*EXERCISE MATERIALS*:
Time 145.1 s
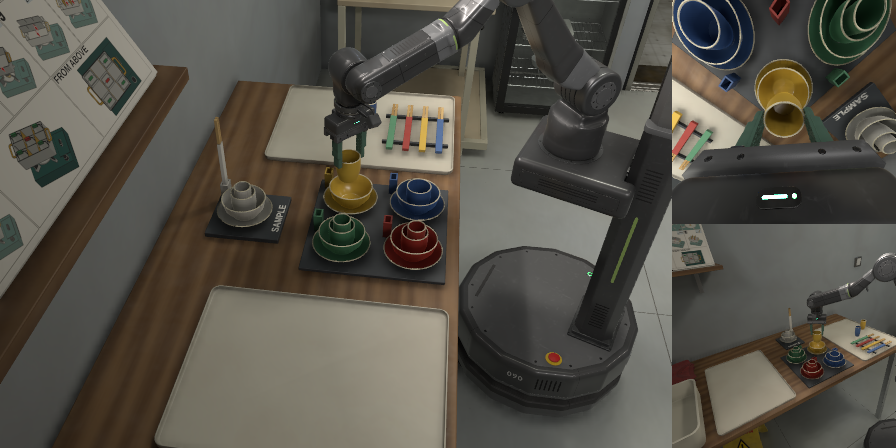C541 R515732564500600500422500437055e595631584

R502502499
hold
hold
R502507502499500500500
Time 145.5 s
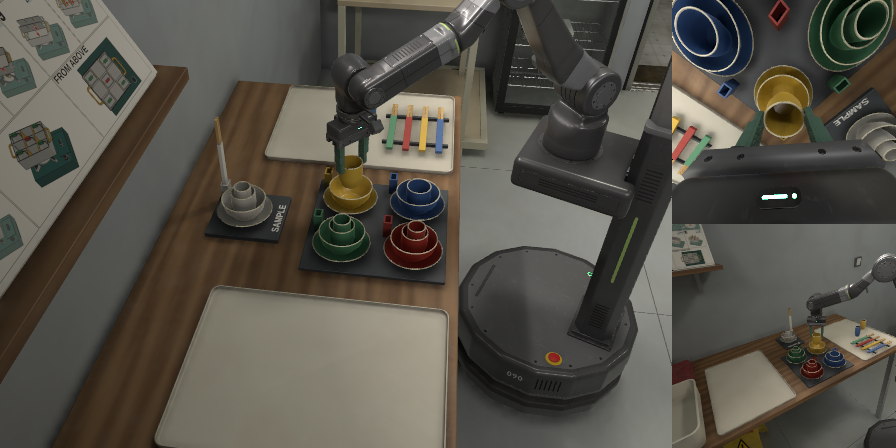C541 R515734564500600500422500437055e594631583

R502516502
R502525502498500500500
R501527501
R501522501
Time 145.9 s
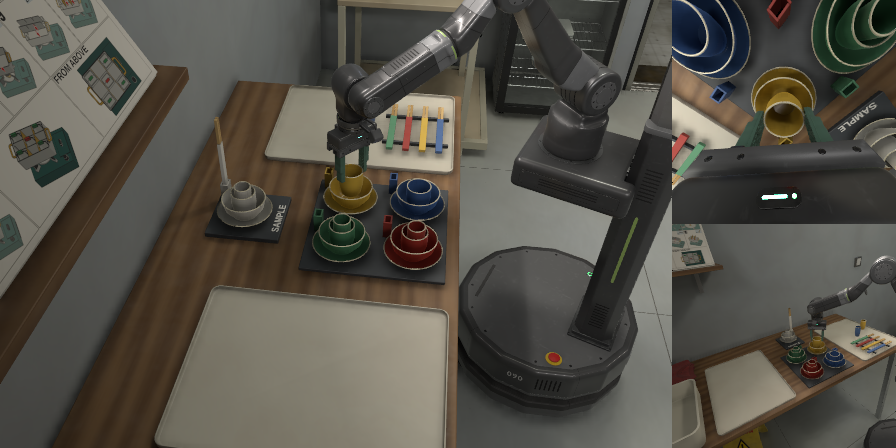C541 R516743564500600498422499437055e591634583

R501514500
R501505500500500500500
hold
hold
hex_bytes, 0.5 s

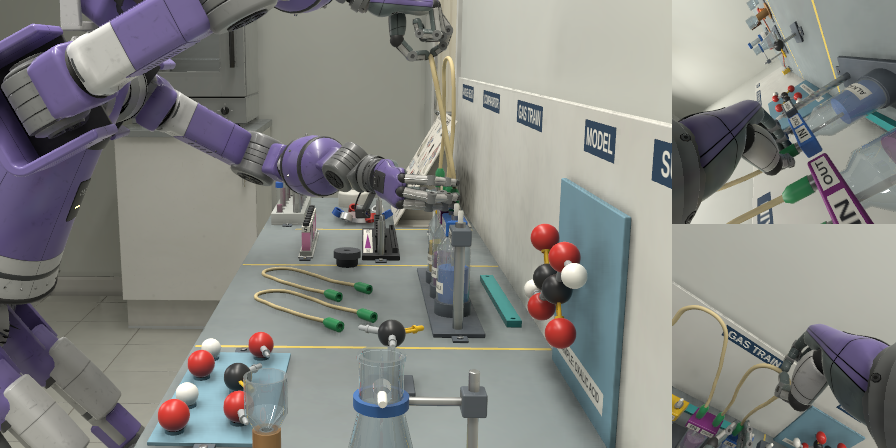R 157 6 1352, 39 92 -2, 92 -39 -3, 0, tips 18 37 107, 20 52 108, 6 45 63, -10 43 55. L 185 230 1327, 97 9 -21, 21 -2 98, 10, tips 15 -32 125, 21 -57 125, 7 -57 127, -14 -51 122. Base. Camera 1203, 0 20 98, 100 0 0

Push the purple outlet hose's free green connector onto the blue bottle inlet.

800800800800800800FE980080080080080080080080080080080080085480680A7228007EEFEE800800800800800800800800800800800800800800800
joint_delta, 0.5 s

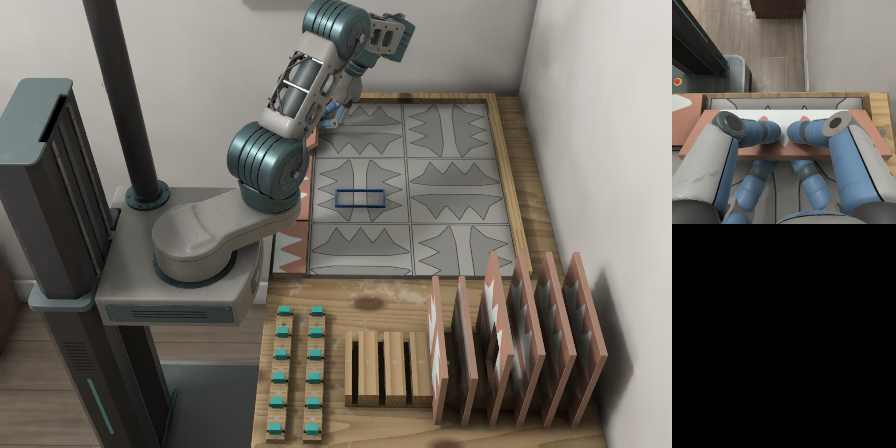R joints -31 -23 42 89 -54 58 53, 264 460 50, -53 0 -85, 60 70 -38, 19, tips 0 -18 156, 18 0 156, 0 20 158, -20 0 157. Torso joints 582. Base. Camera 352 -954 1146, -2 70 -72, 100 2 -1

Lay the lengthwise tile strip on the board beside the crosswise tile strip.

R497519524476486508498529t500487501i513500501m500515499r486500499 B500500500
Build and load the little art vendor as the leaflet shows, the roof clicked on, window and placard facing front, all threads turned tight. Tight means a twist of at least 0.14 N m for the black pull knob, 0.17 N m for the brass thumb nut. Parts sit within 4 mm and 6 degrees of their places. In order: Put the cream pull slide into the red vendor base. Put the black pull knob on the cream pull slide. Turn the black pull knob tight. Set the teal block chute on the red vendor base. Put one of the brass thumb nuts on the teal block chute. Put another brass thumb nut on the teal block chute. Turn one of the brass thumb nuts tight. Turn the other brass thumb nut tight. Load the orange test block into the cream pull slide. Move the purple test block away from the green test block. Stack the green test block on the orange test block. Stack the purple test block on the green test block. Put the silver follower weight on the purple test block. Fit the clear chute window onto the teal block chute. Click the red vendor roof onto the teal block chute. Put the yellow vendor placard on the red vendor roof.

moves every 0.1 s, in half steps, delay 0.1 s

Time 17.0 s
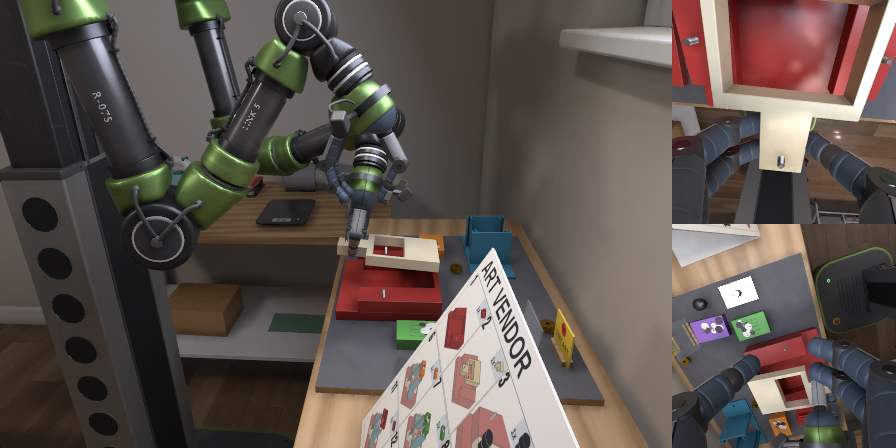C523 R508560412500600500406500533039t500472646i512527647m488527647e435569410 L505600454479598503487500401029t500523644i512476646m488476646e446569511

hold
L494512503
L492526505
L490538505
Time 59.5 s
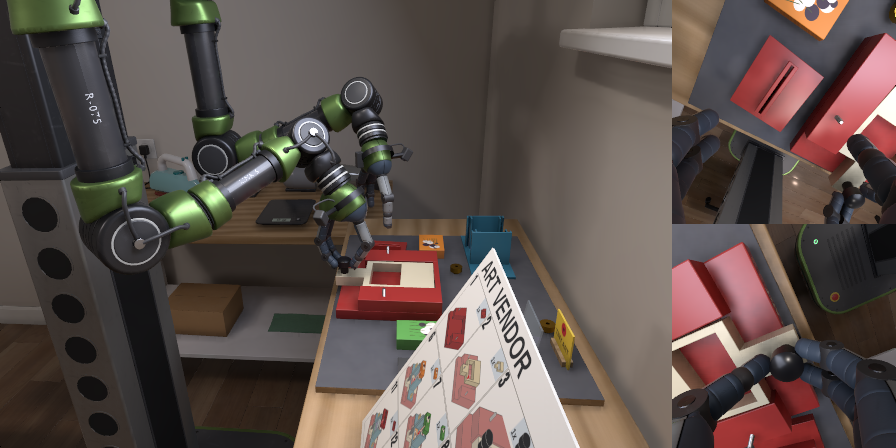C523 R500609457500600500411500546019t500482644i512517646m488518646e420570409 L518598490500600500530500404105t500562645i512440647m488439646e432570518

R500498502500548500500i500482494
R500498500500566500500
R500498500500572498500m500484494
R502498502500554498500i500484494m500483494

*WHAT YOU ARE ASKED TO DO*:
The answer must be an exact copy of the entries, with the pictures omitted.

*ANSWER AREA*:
Time 145.1 s
C541 R515732564500600500422500437055e595631584

R502502499
hold
hold
R502507502499500500500
Time 145.5 s
C541 R515734564500600500422500437055e594631583

R502516502
R502525502498500500500
R501527501
R501522501
Time 145.9 s
C541 R516743564500600498422499437055e591634583

R501514500
R501505500500500500500
hold
hold
hex_bytes, 0.5 s

R 157 6 1352, 39 92 -2, 92 -39 -3, 0, tips 18 37 107, 20 52 108, 6 45 63, -10 43 55. L 185 230 1327, 97 9 -21, 21 -2 98, 10, tips 15 -32 125, 21 -57 125, 7 -57 127, -14 -51 122. Base. Camera 1203, 0 20 98, 100 0 0

Push the purple outlet hose's free green connector onto the blue bottle inlet.

800800800800800800FE980080080080080080080080080080080080085480680A7228007EEFEE800800800800800800800800800800800800800800800
joint_delta, 0.5 s

R joints -31 -23 42 89 -54 58 53, 264 460 50, -53 0 -85, 60 70 -38, 19, tips 0 -18 156, 18 0 156, 0 20 158, -20 0 157. Torso joints 582. Base. Camera 352 -954 1146, -2 70 -72, 100 2 -1

Lay the lengthwise tile strip on the board beside the crosswise tile strip.

R497519524476486508498529t500487501i513500501m500515499r486500499 B500500500
Build and load the little art vendor as the leaflet shows, the roof clicked on, window and placard facing front, all threads turned tight. Tight means a twist of at least 0.14 N m for the black pull knob, 0.17 N m for the brass thumb nut. Parts sit within 4 mm and 6 degrees of their places. In order: Put the cream pull slide into the red vendor base. Put the black pull knob on the cream pull slide. Turn the black pull knob tight. Set the teal block chute on the red vendor base. Put one of the brass thumb nuts on the teal block chute. Put another brass thumb nut on the teal block chute. Turn one of the brass thumb nuts tight. Turn the other brass thumb nut tight. Load the orange test block into the cream pull slide. Move the purple test block away from the green test block. Stack the green test block on the orange test block. Stack the purple test block on the green test block. Put the silver follower weight on the purple test block. Fit the clear chute window onto the teal block chute. Click the red vendor roof onto the teal block chute. Put the yellow vendor placard on the red vendor roof.

moves every 0.1 s, in half steps, delay 0.1 s

Time 17.0 s
C523 R508560412500600500406500533039t500472646i512527647m488527647e435569410 L505600454479598503487500401029t500523644i512476646m488476646e446569511

hold
L494512503
L492526505
L490538505
Time 59.5 s
C523 R500609457500600500411500546019t500482644i512517646m488518646e420570409 L518598490500600500530500404105t500562645i512440647m488439646e432570518

R500498502500548500500i500482494
R500498500500566500500
R500498500500572498500m500484494
R502498502500554498500i500484494m500483494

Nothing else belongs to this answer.